Ok, it must be Connie's son, or else when he gets around to the slap, it won't be "someone else's kid."
Scene 2: Wait, the lady at breakfast was not Connie! While driving, Hector flashbacks to the real Connie , the kids' babysitter. He dropped her off at her house, and they smooched. Narrator: "Hector reflected on what might happen if he allowed things to go further with Connie. Public humiliation, divorce, loneliness, despair, suicide."
All that over sex with the babysitter? Is she underage or something?
Scene 3: Back in the present, Hector goes to the veterinary clinic where Connie works (I guess the babysitting gig was years ago, before she graduated). He claims that he just came by to pick up some Valium, but actually he wants to luxuriate in her some more. He invites her to the party this afternoon (dumb idea, dude).
Scene 4: Back home, Hector is smoking by poolside. His mate Harry (Alex Dimitriades) wants him to come in the water, but he refuses. "You're pussy-whipped!" Harry complains.
So Hector jumps into the pool, and the two start frolicking. I expected them to kiss, but then Hector's teenage son jumps into the pool with them, and his wife/servant gives him a beer. He's straight, and Hector's cousin. No homerotic hijinks, darn.

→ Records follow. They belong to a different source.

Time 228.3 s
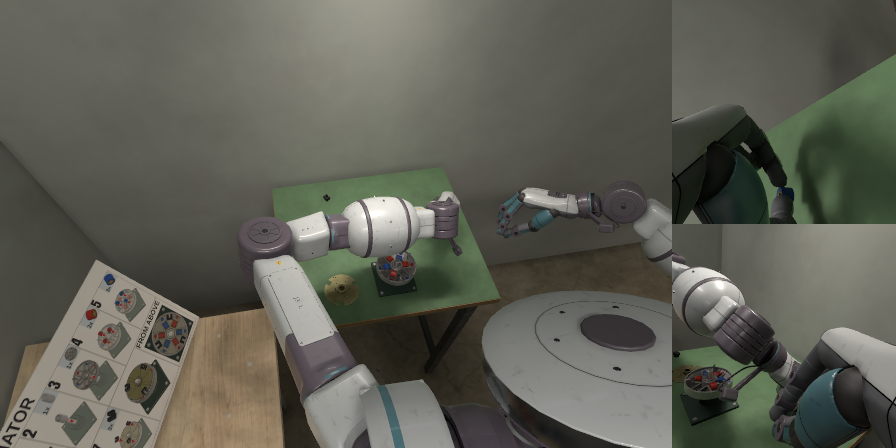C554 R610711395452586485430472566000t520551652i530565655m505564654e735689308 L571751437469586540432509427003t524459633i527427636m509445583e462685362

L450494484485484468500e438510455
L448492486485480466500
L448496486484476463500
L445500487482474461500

The barbecue is in honor of Hector's 40th birthday.
Meanwhile, inside the house, the wives/servants are cooking. Sexist gender role polarization! They discuss one of their toddler sons "playing with himself," and assume it's because he hot for a girl. Heteronormative!
Scene 5: Regardless of the house full of guests, Hector goes upstairs and masturbates (full butt shot).
Downstairs, more people arrive. Hector's Mum and a gray-haired lady -- could they be a lesbian couple? No, Hector's Dad is there, too.
They spend about 10 minutes saying hi, how are you, how's the job, the sort of small talk real families might make at a party. Except this is a tv show. Dialogue should be interesting, or humorous, or drive the plot.
What is the plot, anyway? Where's the slap heard round the world?
Scene 6: Outside, the men are firing up the barbie. Hector yells at his son Adam: "Get off your fat ass and help your Grandpa!" Adam (Adrian van der Hayden) refuses and walks off into the side yard. Hector follows...to slap him?
No, he apologizes for yelling.
This is Adrian van den Hayden's only screen appearance. Since 2011, he has grown up and taken up bodybuilding.
More family stuff. "Your papa and I got a present for you," an argument over whether to take a trip to Greece, that sort of thing.
More people arrive. Anouk and her boyfriend Rhys (Oliver Ackland), a soap star. Everybody fawns over him and asks for selfies.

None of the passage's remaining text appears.